Ingestion accepts external source content via metadata text, Supabase Storage files, and HTTP URLs. This creates attack vectors (SSRF, redirect abuse, oversized payloads, path mismatch) and reliability risk during embedding/extraction stages.

Decision

Enforce source-safety controls directly in the ingest and upload boundaries:
  • URL fetch path is restricted to http/https, checks blocked/private host patterns, and validates DNS resolution against private/internal addresses.
  • Fetching enforces redirect limits, request timeout limits, and max source byte size limits.
  • Storage downloads enforce ownership-constrained path prefixes (reflectionId/sourceId/...) before retrieval.
  • Upload URL creation limits MIME types and uses deterministic storage paths tied to reflection/source IDs.

Alternatives considered

Alternative 1: Trust source URIs and rely on infrastructure network controls only

Pros:
  • Minimal application code.
Cons:
  • Higher SSRF and data-exfiltration risk at app layer.
  • Harder to reason about content safety behavior during audits.

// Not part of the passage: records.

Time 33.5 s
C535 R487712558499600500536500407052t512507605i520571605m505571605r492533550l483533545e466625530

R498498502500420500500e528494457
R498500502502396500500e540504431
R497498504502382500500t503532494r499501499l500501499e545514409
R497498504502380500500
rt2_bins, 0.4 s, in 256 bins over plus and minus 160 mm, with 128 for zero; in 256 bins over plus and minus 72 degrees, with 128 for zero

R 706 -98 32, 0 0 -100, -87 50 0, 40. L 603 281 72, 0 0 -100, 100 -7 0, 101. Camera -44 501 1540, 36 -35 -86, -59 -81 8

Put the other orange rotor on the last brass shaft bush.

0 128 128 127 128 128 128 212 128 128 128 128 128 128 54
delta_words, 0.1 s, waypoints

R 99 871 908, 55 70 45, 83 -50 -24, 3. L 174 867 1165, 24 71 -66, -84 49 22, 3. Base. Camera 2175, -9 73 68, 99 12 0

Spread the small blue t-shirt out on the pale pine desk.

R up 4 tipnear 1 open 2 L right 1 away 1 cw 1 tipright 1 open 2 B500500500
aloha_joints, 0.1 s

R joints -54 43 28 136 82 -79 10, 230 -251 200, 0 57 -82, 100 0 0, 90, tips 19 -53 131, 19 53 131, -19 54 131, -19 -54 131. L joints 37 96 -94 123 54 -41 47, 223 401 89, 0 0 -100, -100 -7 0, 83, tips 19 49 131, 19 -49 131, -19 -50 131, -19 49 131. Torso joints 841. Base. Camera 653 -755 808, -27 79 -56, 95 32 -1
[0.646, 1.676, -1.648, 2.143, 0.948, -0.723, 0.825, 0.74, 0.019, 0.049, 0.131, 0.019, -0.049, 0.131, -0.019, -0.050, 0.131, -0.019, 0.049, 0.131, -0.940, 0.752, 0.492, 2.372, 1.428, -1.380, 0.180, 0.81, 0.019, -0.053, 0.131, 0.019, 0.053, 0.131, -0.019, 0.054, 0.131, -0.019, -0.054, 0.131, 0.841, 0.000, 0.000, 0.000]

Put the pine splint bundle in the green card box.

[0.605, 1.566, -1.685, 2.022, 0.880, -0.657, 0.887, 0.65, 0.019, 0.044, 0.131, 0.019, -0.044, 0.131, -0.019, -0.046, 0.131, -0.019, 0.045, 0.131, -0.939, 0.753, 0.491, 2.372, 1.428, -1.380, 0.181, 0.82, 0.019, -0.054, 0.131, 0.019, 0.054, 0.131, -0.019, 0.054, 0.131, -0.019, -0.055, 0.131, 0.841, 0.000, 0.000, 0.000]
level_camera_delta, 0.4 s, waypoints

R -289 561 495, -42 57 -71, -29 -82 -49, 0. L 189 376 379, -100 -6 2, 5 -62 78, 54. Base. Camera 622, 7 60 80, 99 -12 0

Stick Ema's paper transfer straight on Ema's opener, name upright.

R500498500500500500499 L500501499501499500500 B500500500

Alternative 2: Proxy all ingestion through a separate sandbox service

Pros:
  • Strong isolation boundary.
Cons:
  • Significant infrastructure complexity and latency overhead.
  • More operational burden than current complexity budget allows.

Alternative 3: Allow only uploaded files, no external URL ingestion

Pros:
  • Smaller attack surface.
Cons:
  • Reduced product flexibility for source onboarding.
  • Worse user DX for web/document ingestion workflows.

Consequences

Benefits:
  • Reduced SSRF and oversized payload risk.
  • More deterministic failure modes with explicit error codes.
  • Better alignment between API upload controls and worker ingestion checks.
Costs:
  • Additional validation logic and maintenance.
  • Potential false positives for unusual but valid network sources.

Implementation notes

  • SSRF/content-size/redirect controls are implemented in the worker ingestion pipeline.
  • Runtime safety limits are configured and validated via the shared environment configuration.
  • API upload path constraints are enforced in the sources route handler.